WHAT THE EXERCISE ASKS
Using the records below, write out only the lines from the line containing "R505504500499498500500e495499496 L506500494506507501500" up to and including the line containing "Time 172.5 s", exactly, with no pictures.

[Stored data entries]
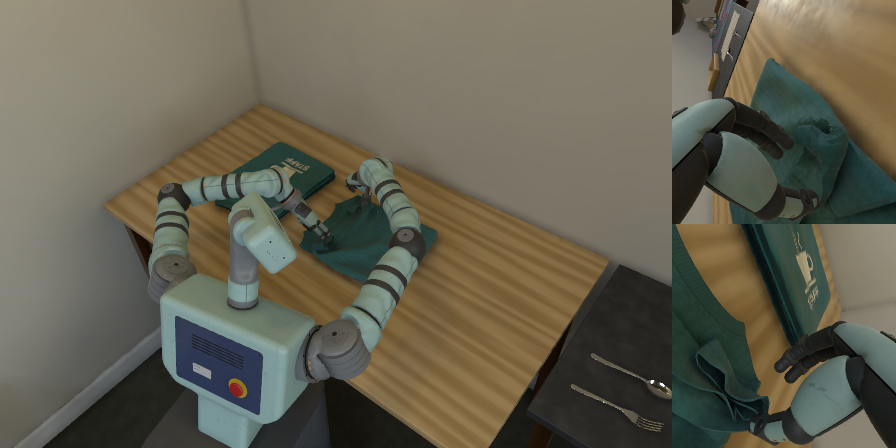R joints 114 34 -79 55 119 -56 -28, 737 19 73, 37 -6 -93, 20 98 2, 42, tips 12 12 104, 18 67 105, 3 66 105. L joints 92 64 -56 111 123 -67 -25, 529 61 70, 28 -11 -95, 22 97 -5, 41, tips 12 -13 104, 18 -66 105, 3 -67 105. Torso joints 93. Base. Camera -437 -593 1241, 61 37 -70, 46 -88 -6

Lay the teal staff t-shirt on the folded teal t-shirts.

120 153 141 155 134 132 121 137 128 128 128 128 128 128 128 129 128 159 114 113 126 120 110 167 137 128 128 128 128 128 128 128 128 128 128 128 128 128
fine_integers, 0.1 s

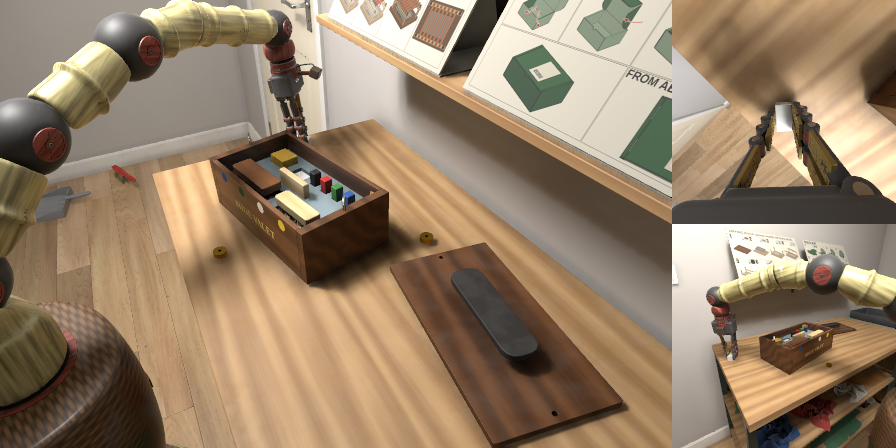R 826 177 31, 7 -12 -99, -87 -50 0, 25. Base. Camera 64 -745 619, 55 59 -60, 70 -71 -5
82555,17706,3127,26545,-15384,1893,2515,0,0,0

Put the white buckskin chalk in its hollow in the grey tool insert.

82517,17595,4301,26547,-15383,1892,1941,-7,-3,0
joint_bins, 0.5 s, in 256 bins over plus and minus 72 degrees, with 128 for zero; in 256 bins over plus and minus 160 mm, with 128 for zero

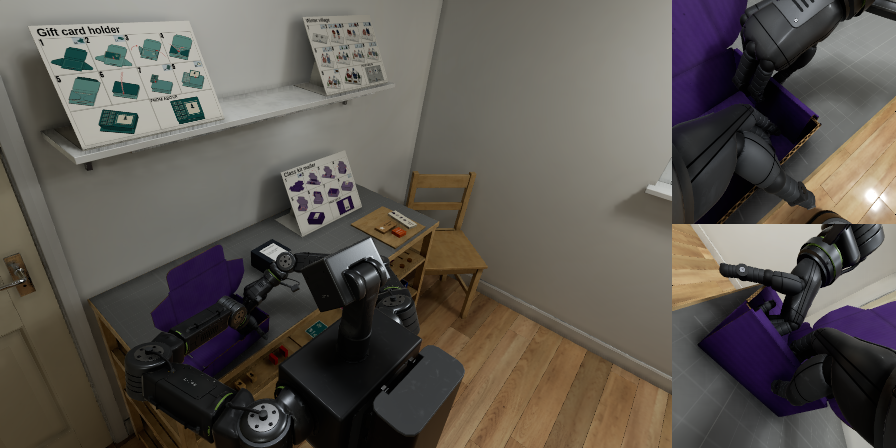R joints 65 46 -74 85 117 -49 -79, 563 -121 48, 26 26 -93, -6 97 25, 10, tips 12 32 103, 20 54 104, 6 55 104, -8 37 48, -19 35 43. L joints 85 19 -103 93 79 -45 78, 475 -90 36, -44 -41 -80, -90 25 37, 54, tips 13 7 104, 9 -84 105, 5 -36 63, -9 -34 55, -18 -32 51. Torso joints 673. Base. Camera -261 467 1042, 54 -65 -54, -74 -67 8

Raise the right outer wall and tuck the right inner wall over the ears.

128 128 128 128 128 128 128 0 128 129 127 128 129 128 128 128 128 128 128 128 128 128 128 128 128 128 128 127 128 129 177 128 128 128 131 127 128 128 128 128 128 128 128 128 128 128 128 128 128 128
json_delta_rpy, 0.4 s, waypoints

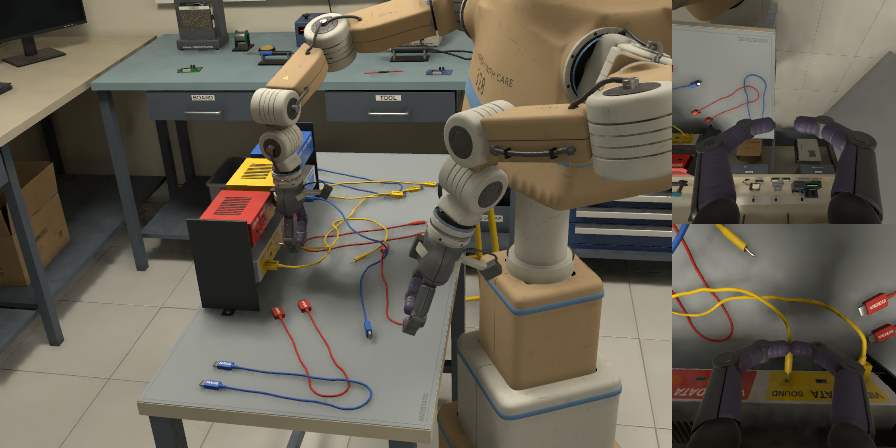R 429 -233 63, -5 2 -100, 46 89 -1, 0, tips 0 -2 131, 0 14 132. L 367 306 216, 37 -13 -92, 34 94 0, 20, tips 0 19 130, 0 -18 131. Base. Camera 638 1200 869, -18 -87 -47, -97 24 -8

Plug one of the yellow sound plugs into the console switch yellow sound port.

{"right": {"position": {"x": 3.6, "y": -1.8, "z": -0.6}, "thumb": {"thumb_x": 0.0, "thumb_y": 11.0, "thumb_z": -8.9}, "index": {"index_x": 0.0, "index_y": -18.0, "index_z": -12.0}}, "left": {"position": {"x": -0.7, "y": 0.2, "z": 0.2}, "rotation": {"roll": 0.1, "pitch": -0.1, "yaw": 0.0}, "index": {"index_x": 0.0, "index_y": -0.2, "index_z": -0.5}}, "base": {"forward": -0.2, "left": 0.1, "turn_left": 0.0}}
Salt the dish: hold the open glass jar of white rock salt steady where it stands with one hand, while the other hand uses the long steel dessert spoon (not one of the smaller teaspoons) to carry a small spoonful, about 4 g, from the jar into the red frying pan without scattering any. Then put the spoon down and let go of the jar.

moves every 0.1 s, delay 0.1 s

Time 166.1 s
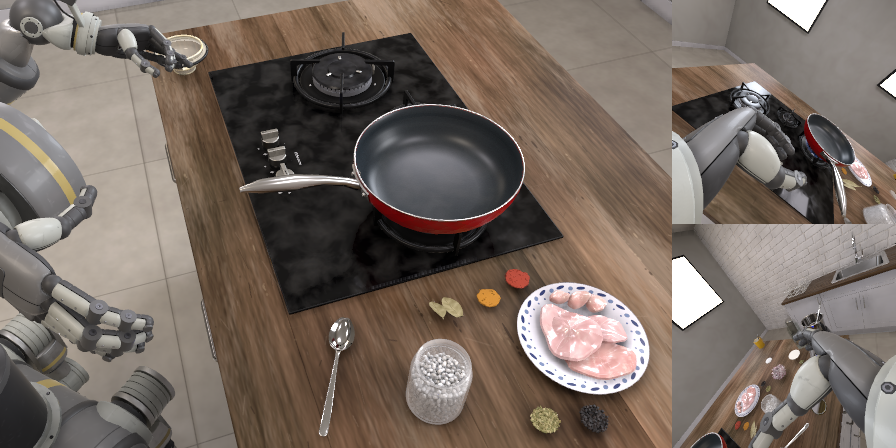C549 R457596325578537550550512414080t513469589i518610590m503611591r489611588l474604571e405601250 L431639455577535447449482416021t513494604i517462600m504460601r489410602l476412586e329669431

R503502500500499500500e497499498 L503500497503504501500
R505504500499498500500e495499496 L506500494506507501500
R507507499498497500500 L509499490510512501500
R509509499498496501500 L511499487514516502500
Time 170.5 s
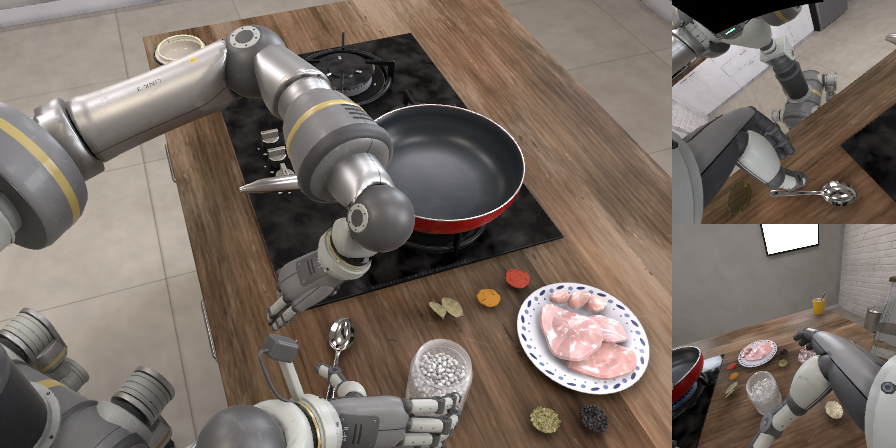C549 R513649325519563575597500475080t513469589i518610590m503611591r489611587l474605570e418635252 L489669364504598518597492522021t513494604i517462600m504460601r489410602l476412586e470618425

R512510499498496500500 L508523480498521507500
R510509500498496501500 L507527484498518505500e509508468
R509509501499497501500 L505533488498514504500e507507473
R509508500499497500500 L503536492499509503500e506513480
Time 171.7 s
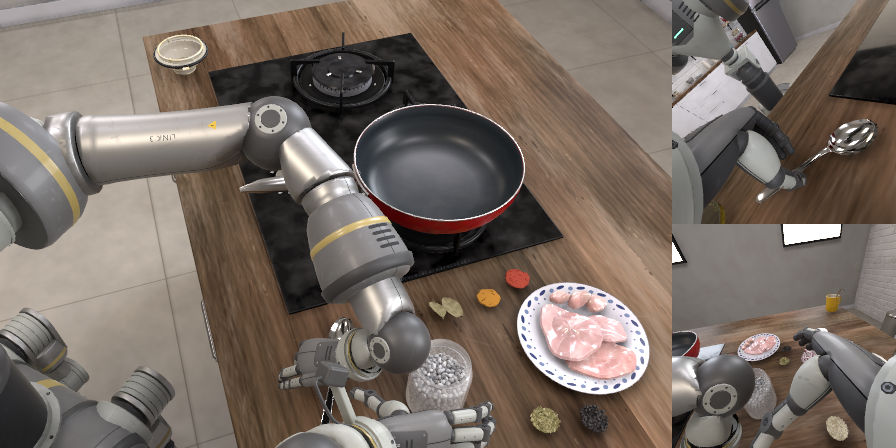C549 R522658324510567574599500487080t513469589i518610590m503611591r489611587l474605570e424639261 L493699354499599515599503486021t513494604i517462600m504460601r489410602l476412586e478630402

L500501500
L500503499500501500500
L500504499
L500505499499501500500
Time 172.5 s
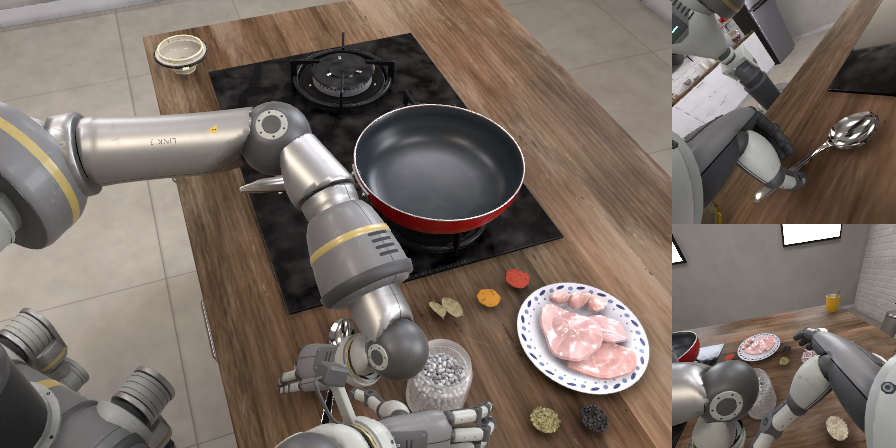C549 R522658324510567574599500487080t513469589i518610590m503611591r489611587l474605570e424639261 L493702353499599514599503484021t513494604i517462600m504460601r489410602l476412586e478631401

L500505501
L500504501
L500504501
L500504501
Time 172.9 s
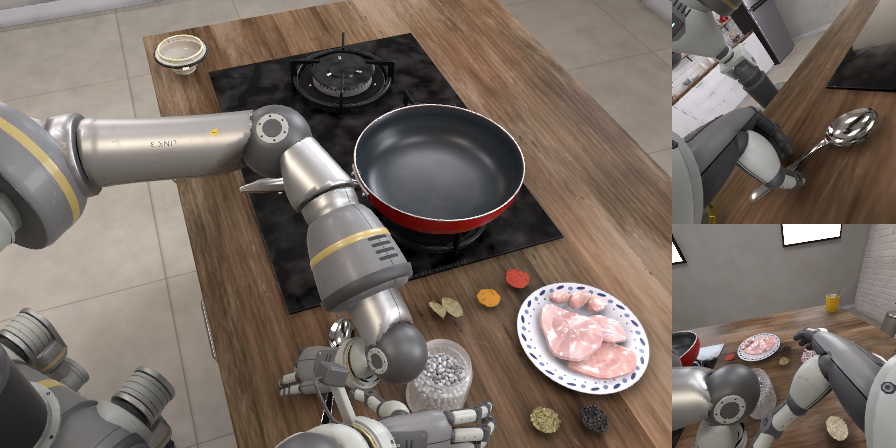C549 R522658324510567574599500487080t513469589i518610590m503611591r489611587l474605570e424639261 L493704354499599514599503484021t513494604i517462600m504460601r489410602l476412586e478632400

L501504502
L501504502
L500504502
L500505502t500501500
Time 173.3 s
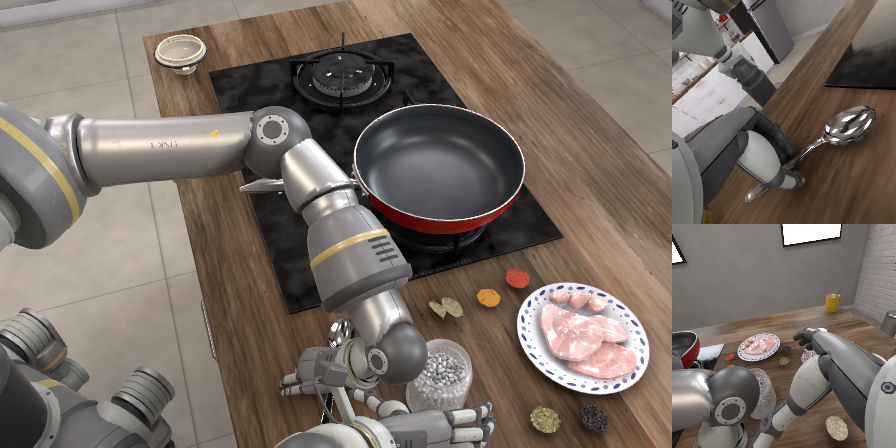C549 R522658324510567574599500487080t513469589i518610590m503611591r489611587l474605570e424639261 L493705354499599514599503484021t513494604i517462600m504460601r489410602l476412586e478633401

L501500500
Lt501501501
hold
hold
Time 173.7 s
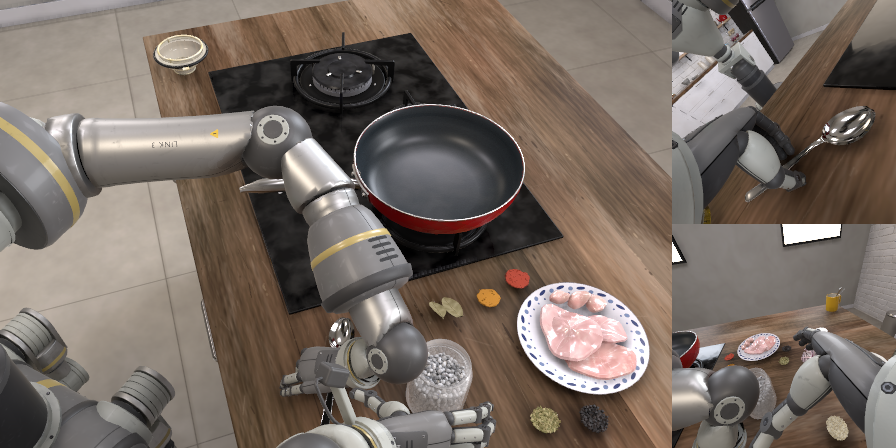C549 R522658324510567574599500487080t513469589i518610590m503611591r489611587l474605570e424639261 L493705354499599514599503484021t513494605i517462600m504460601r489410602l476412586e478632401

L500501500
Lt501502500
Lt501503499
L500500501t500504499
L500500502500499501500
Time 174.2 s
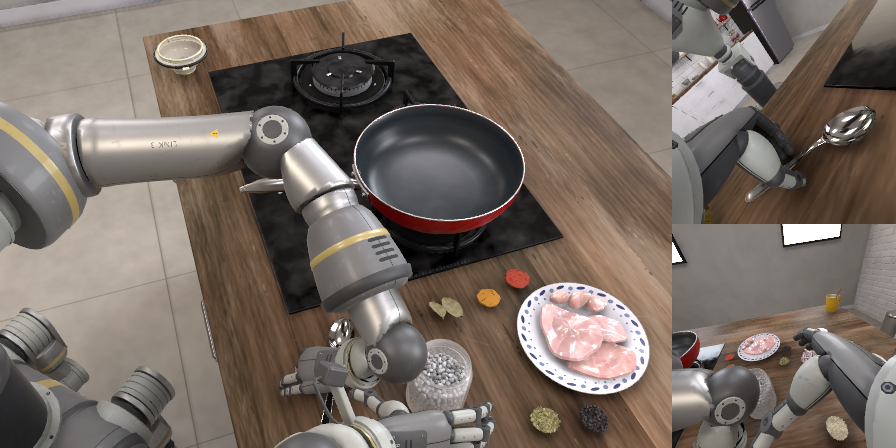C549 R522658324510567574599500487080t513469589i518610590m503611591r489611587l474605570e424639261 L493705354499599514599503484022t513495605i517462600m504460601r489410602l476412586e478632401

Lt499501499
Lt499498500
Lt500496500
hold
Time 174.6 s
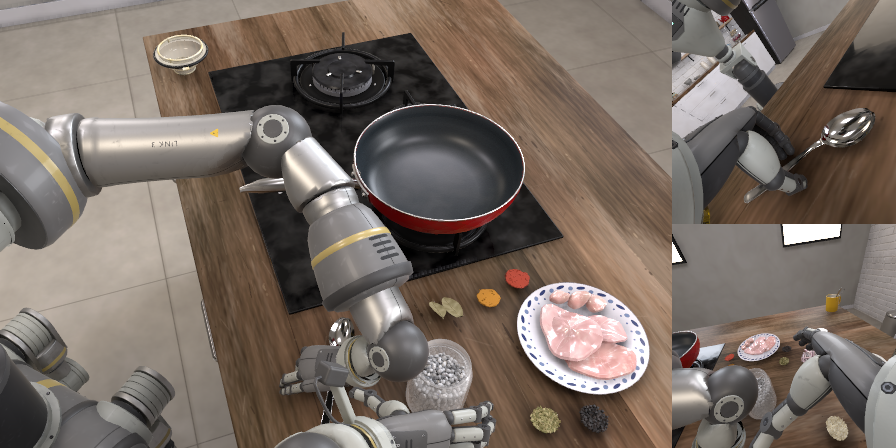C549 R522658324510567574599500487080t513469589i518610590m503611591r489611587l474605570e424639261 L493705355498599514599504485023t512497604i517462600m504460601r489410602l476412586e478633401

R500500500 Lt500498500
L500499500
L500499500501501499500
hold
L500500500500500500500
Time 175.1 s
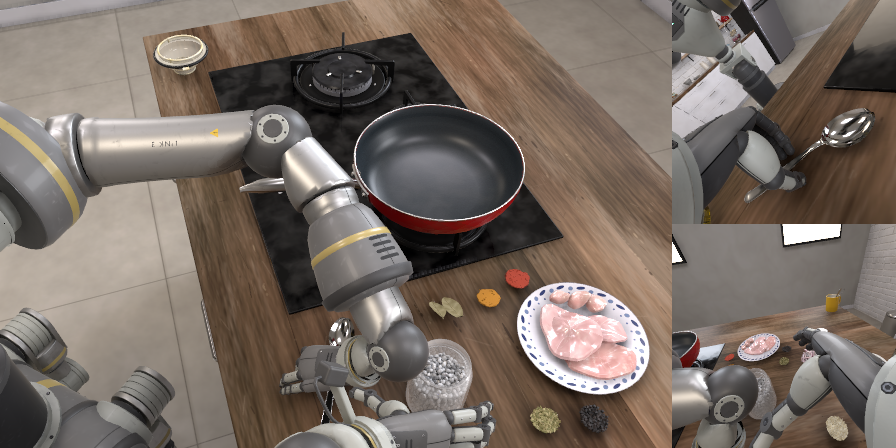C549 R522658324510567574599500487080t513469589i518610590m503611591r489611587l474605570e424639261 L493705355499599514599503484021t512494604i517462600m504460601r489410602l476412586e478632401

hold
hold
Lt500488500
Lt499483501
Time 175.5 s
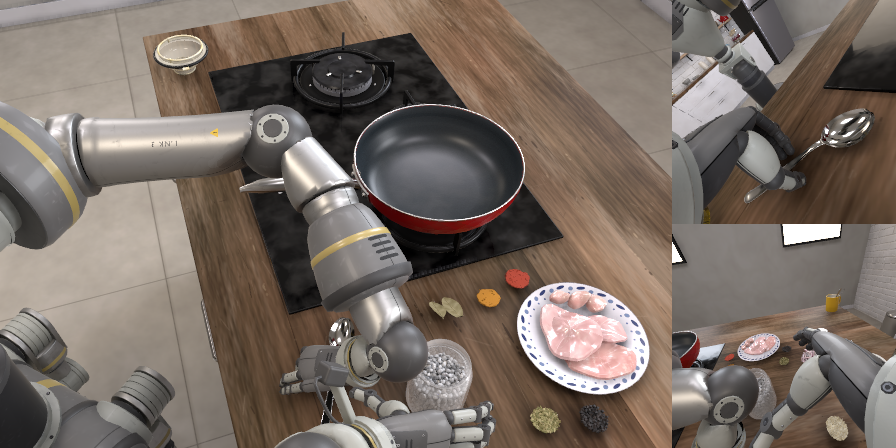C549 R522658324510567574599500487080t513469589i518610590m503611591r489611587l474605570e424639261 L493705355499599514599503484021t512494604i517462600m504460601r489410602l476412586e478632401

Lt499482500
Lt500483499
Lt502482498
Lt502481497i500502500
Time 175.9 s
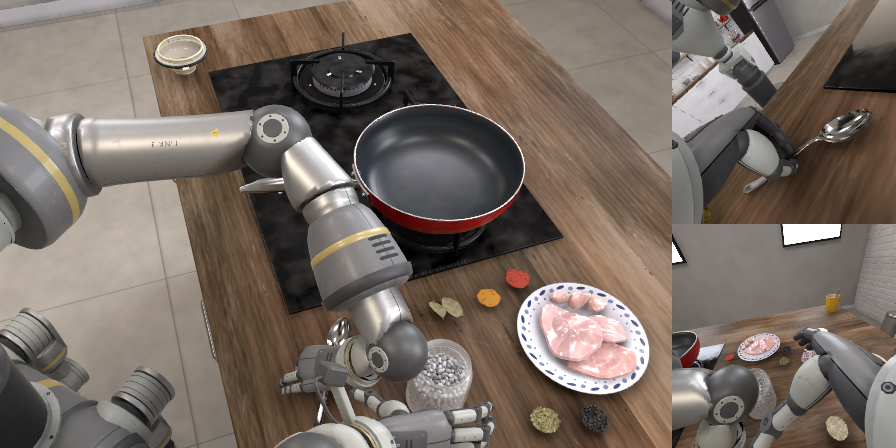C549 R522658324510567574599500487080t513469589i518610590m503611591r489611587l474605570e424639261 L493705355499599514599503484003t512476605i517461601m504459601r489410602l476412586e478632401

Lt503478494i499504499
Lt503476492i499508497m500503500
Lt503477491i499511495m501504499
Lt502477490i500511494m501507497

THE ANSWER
R505504500499498500500e495499496 L506500494506507501500
R507507499498497500500 L509499490510512501500
R509509499498496501500 L511499487514516502500
Time 170.5 s
C549 R513649325519563575597500475080t513469589i518610590m503611591r489611587l474605570e418635252 L489669364504598518597492522021t513494604i517462600m504460601r489410602l476412586e470618425

R512510499498496500500 L508523480498521507500
R510509500498496501500 L507527484498518505500e509508468
R509509501499497501500 L505533488498514504500e507507473
R509508500499497500500 L503536492499509503500e506513480
Time 171.7 s
C549 R522658324510567574599500487080t513469589i518610590m503611591r489611587l474605570e424639261 L493699354499599515599503486021t513494604i517462600m504460601r489410602l476412586e478630402

L500501500
L500503499500501500500
L500504499
L500505499499501500500
Time 172.5 s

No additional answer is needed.